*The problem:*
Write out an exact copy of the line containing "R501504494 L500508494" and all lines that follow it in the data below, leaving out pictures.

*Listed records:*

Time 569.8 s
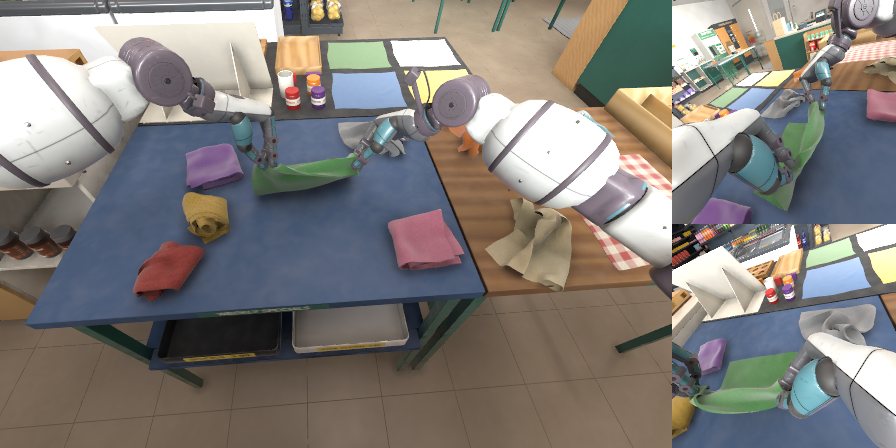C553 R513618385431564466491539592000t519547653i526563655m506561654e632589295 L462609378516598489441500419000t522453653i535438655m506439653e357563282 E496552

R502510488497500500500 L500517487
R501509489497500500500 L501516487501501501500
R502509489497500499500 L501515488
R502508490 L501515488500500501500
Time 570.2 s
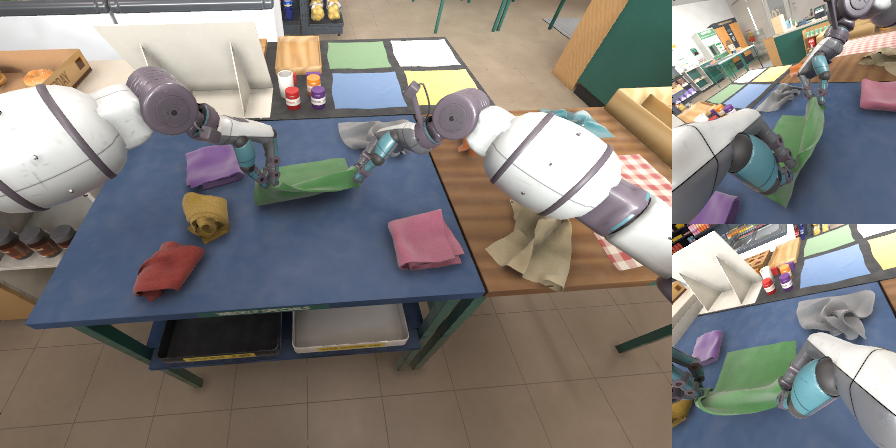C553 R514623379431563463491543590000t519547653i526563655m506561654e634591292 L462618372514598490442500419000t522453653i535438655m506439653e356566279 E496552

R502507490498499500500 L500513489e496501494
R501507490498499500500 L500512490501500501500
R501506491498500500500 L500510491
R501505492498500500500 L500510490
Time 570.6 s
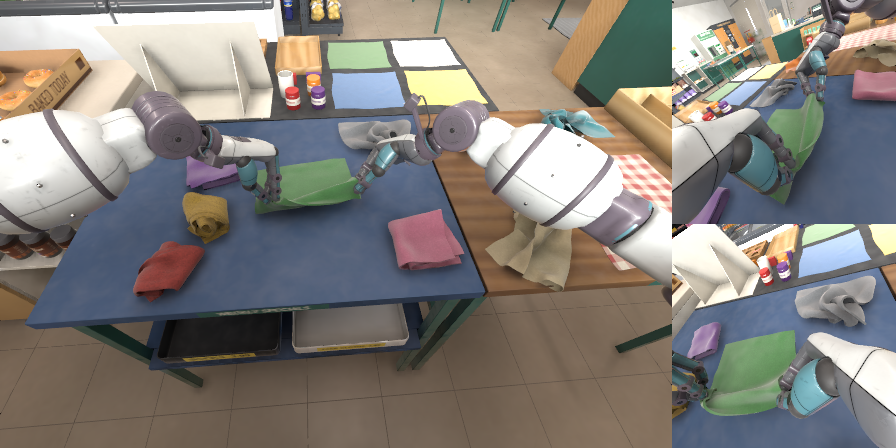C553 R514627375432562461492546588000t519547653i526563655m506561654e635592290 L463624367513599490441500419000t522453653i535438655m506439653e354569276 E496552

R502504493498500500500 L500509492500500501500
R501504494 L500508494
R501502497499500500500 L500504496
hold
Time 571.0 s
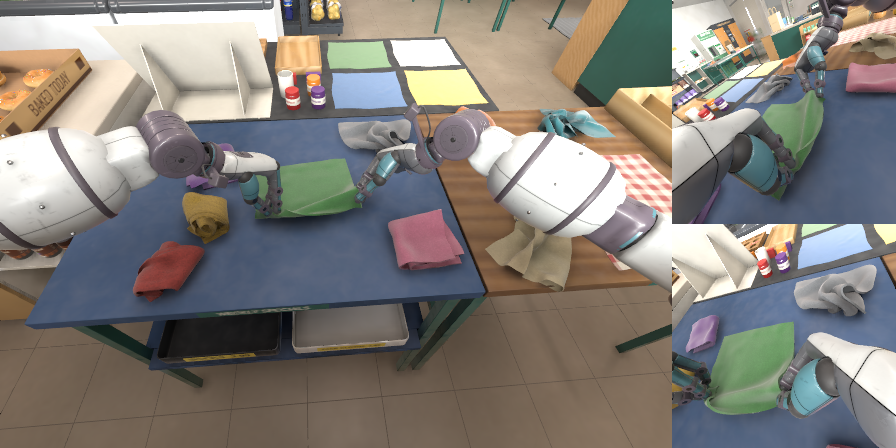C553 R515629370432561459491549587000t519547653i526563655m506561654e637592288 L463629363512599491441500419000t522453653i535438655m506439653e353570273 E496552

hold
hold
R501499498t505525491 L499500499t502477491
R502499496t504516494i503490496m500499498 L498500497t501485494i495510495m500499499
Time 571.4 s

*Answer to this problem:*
R501504494 L500508494
R501502497499500500500 L500504496
hold
Time 571.0 s
C553 R515629370432561459491549587000t519547653i526563655m506561654e637592288 L463629363512599491441500419000t522453653i535438655m506439653e353570273 E496552

hold
hold
R501499498t505525491 L499500499t502477491
R502499496t504516494i503490496m500499498 L498500497t501485494i495510495m500499499
Time 571.4 s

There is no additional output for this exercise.